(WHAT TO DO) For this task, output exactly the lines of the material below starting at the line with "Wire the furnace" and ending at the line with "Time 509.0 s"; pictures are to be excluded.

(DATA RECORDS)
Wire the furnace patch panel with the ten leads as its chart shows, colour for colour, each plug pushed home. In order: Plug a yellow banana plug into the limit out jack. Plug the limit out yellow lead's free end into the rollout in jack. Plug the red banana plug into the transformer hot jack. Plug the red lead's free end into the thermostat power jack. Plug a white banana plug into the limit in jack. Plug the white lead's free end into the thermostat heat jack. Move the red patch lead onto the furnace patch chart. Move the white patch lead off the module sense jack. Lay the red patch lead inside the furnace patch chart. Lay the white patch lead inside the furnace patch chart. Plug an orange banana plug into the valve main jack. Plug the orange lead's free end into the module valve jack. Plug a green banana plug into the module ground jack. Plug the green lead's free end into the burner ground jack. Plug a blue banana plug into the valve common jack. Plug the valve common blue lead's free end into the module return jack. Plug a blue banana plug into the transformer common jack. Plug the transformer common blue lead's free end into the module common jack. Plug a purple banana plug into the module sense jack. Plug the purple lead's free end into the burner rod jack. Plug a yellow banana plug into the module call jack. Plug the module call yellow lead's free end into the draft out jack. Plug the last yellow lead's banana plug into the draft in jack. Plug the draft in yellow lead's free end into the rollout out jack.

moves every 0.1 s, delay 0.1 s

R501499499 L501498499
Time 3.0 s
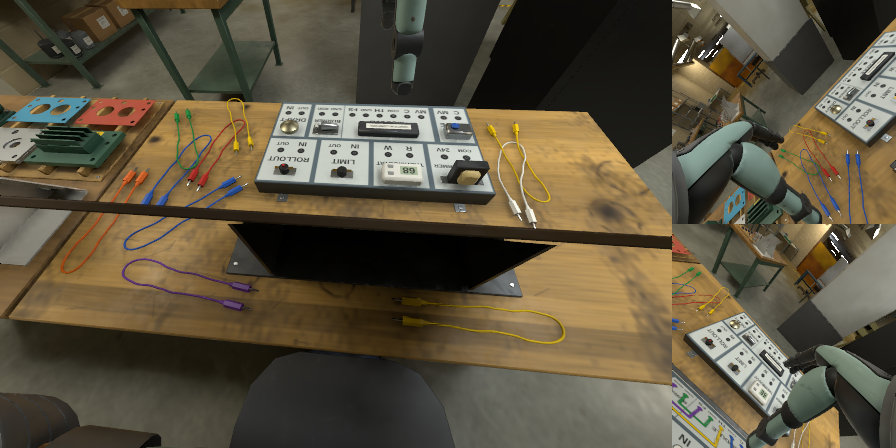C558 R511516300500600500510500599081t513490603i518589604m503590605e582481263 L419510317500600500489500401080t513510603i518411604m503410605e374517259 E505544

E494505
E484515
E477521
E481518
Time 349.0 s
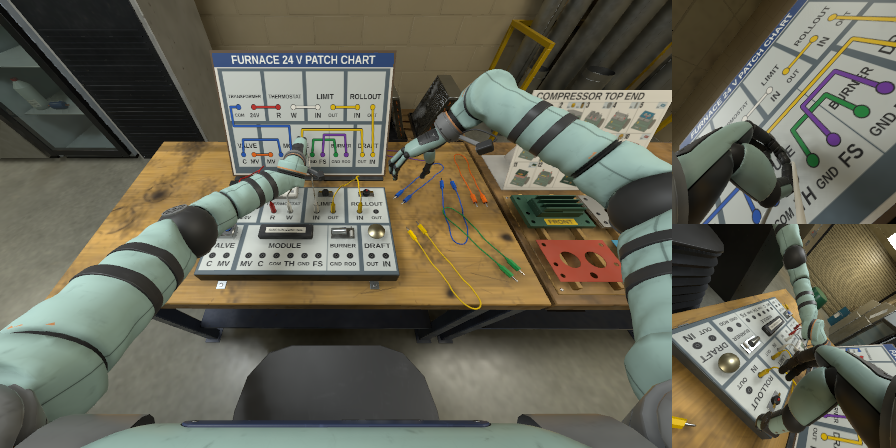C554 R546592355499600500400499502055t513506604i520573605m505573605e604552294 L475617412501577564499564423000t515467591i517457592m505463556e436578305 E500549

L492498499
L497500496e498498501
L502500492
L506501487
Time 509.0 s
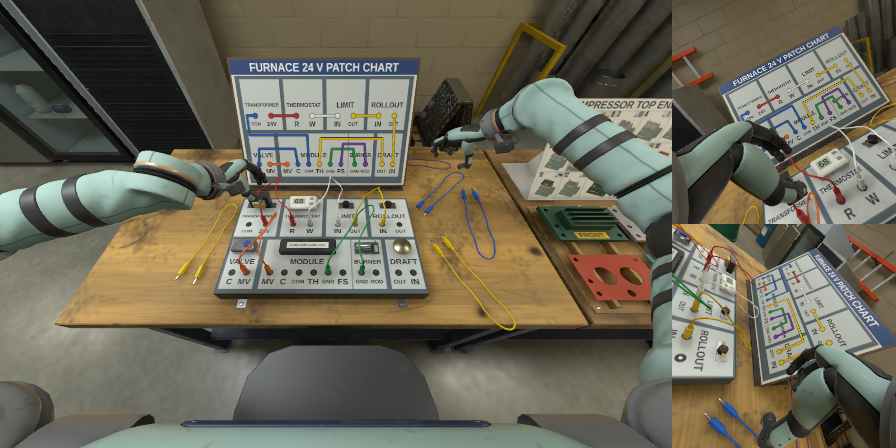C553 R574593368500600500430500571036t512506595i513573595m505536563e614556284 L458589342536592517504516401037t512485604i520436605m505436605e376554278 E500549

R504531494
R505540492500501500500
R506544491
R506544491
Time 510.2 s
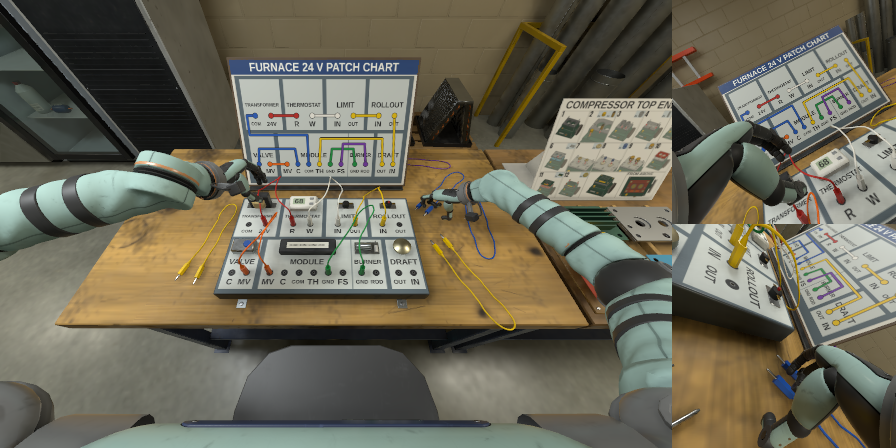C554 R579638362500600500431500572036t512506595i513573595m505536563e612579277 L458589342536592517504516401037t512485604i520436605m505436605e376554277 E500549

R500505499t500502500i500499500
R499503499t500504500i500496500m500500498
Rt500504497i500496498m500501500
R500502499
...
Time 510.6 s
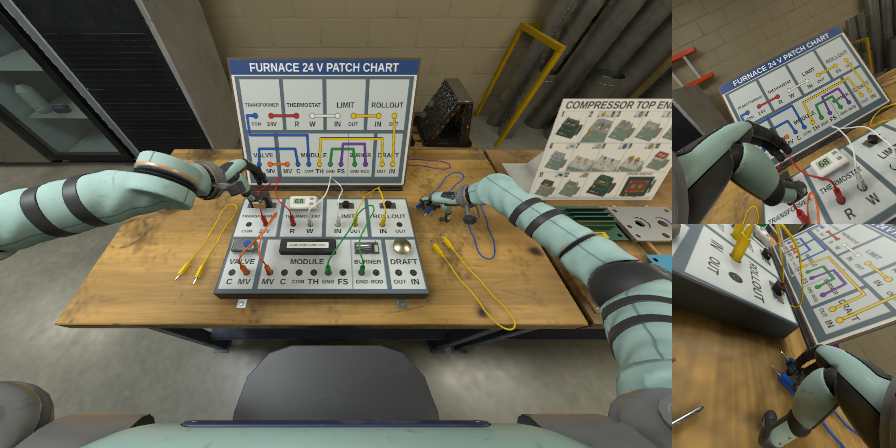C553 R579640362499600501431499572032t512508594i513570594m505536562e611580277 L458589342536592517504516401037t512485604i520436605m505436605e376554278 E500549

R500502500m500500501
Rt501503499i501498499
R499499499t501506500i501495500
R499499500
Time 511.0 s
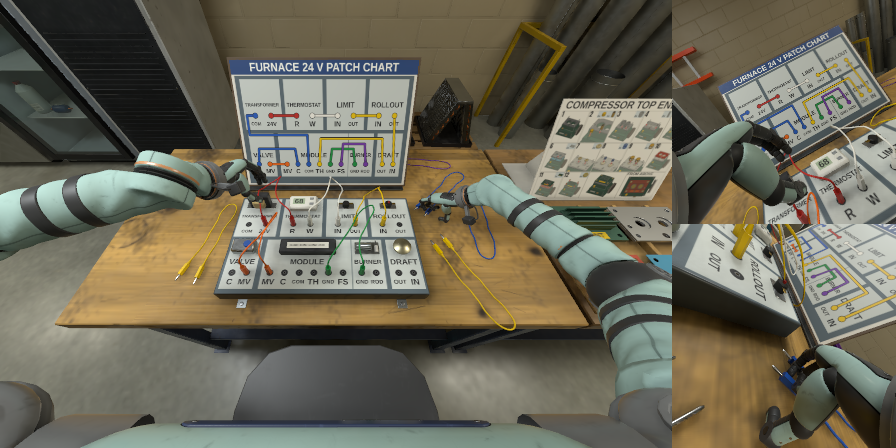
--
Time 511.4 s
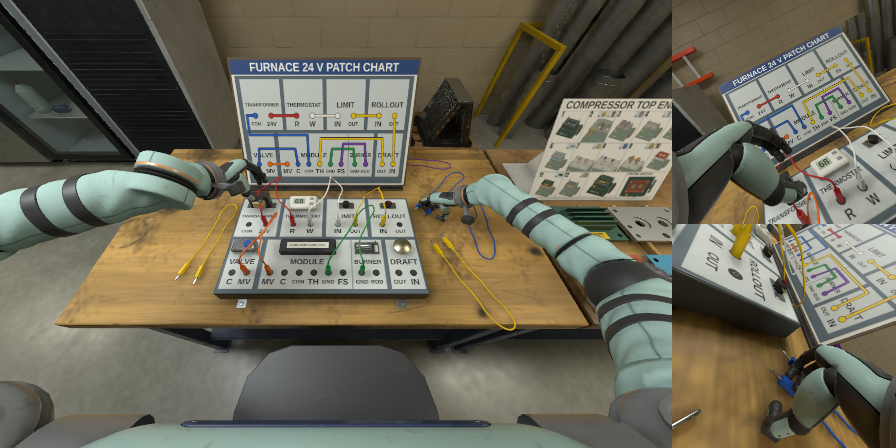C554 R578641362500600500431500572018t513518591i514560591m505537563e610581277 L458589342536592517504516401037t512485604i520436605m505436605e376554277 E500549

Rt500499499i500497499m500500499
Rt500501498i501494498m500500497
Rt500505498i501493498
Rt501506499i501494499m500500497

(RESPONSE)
Wire the furnace patch panel with the ten leads as its chart shows, colour for colour, each plug pushed home. In order: Plug a yellow banana plug into the limit out jack. Plug the limit out yellow lead's free end into the rollout in jack. Plug the red banana plug into the transformer hot jack. Plug the red lead's free end into the thermostat power jack. Plug a white banana plug into the limit in jack. Plug the white lead's free end into the thermostat heat jack. Move the red patch lead onto the furnace patch chart. Move the white patch lead off the module sense jack. Lay the red patch lead inside the furnace patch chart. Lay the white patch lead inside the furnace patch chart. Plug an orange banana plug into the valve main jack. Plug the orange lead's free end into the module valve jack. Plug a green banana plug into the module ground jack. Plug the green lead's free end into the burner ground jack. Plug a blue banana plug into the valve common jack. Plug the valve common blue lead's free end into the module return jack. Plug a blue banana plug into the transformer common jack. Plug the transformer common blue lead's free end into the module common jack. Plug a purple banana plug into the module sense jack. Plug the purple lead's free end into the burner rod jack. Plug a yellow banana plug into the module call jack. Plug the module call yellow lead's free end into the draft out jack. Plug the last yellow lead's banana plug into the draft in jack. Plug the draft in yellow lead's free end into the rollout out jack.

moves every 0.1 s, delay 0.1 s

R501499499 L501498499
Time 3.0 s
C558 R511516300500600500510500599081t513490603i518589604m503590605e582481263 L419510317500600500489500401080t513510603i518411604m503410605e374517259 E505544

E494505
E484515
E477521
E481518
Time 349.0 s
C554 R546592355499600500400499502055t513506604i520573605m505573605e604552294 L475617412501577564499564423000t515467591i517457592m505463556e436578305 E500549

L492498499
L497500496e498498501
L502500492
L506501487
Time 509.0 s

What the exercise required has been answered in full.